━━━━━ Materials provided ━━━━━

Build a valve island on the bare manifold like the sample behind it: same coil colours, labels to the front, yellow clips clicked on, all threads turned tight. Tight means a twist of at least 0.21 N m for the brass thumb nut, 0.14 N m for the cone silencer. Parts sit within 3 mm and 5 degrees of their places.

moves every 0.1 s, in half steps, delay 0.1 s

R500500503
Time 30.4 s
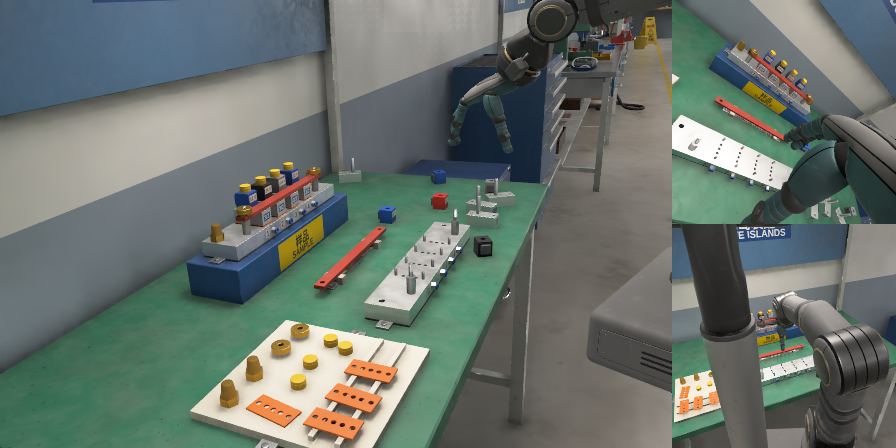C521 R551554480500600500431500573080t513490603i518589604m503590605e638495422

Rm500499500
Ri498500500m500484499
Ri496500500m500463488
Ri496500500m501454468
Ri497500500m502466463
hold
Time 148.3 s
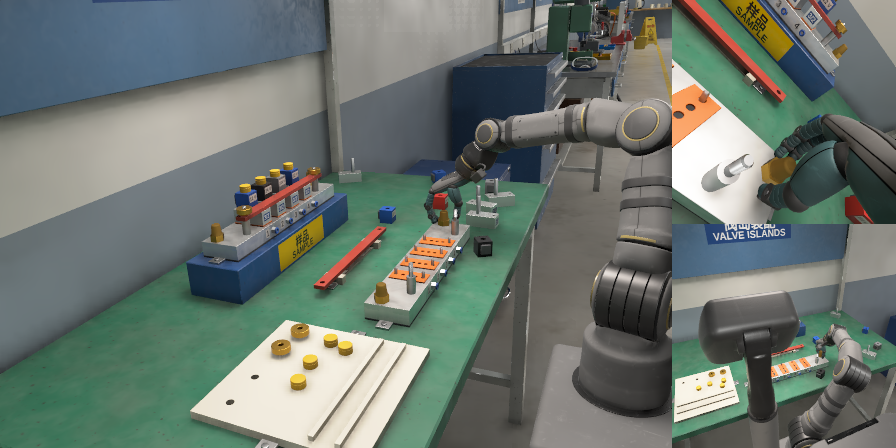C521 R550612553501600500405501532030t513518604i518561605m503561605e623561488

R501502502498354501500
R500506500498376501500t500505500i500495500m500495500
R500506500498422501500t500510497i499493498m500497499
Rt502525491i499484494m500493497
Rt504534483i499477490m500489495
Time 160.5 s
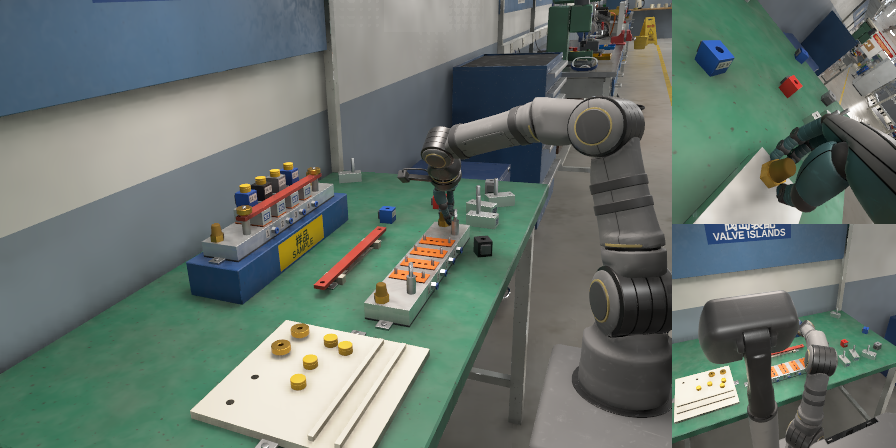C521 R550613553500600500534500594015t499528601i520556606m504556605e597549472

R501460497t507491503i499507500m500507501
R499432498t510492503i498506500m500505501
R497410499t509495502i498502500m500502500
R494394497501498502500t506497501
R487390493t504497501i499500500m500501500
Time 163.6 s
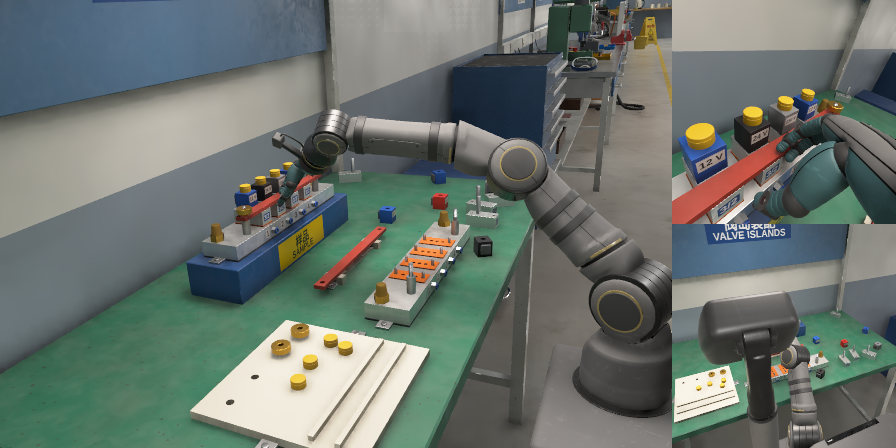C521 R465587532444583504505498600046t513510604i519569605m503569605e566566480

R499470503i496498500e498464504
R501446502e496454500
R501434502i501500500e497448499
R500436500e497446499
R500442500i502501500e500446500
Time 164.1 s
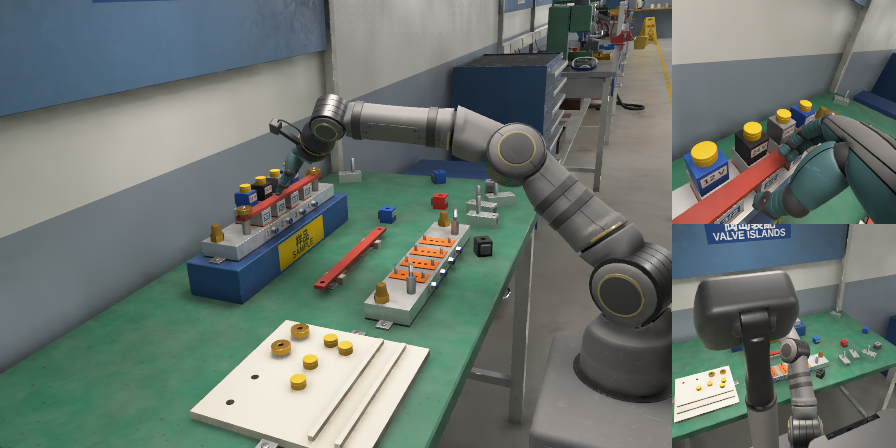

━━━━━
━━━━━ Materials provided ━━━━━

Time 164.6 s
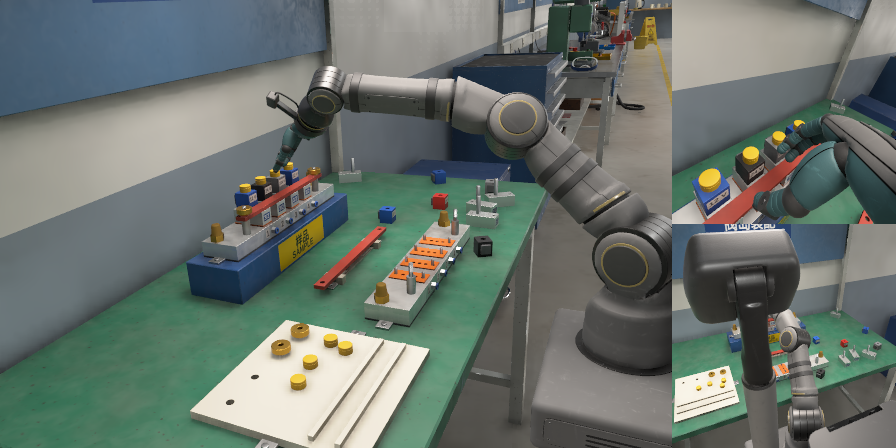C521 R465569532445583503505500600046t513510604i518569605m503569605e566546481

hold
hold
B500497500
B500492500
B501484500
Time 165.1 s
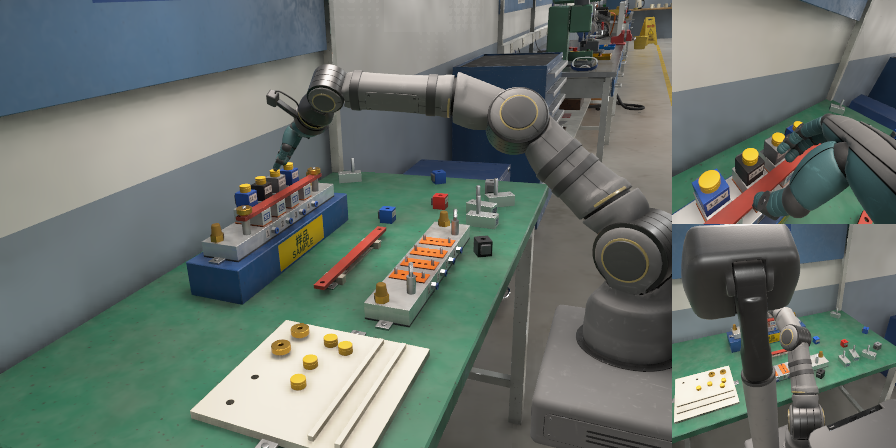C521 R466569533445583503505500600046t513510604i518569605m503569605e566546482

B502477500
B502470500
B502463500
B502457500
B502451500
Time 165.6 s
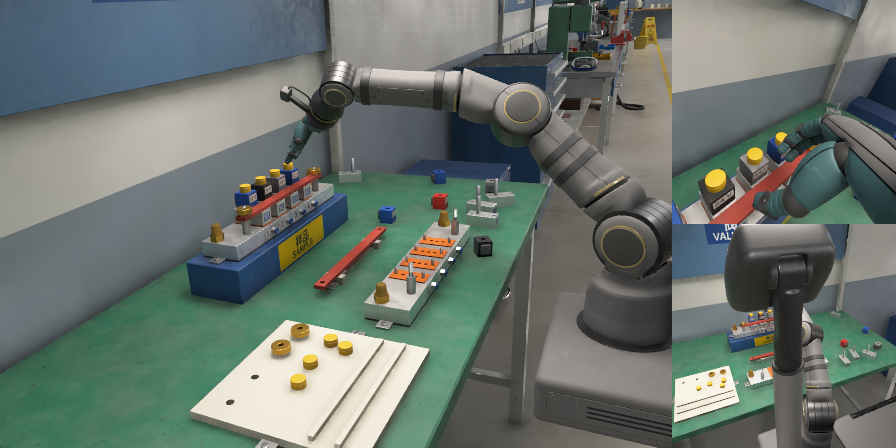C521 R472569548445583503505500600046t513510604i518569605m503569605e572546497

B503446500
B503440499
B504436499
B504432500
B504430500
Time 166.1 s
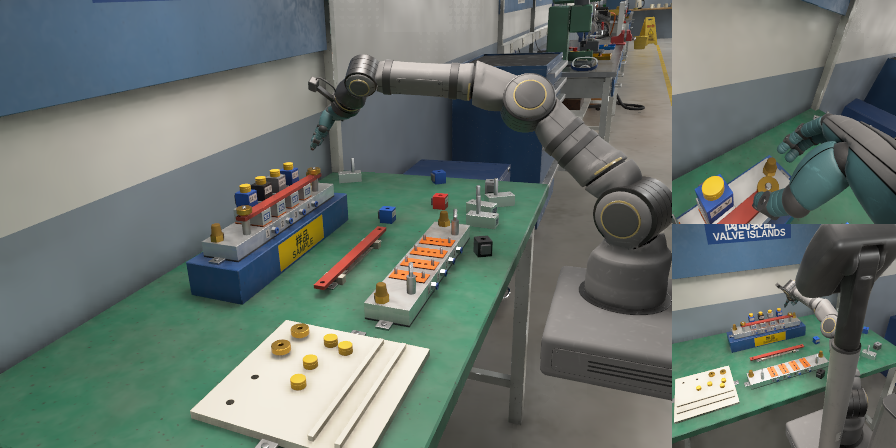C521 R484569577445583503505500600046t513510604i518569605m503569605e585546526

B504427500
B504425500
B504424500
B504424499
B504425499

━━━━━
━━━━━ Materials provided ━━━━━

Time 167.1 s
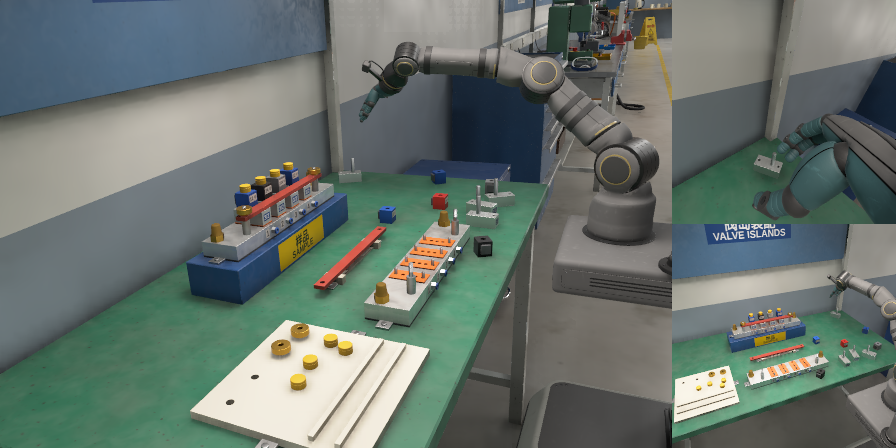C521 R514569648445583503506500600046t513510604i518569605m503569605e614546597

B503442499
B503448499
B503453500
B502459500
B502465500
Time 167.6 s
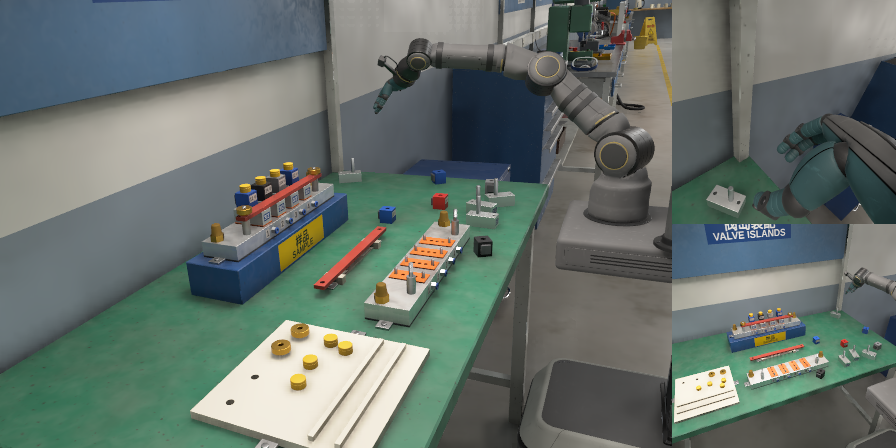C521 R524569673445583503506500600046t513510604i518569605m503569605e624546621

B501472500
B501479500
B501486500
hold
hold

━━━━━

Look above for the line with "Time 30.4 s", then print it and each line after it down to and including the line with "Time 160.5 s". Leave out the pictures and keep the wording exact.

Time 30.4 s
C521 R551554480500600500431500573080t513490603i518589604m503590605e638495422

Rm500499500
Ri498500500m500484499
Ri496500500m500463488
Ri496500500m501454468
Ri497500500m502466463
hold
Time 148.3 s
C521 R550612553501600500405501532030t513518604i518561605m503561605e623561488

R501502502498354501500
R500506500498376501500t500505500i500495500m500495500
R500506500498422501500t500510497i499493498m500497499
Rt502525491i499484494m500493497
Rt504534483i499477490m500489495
Time 160.5 s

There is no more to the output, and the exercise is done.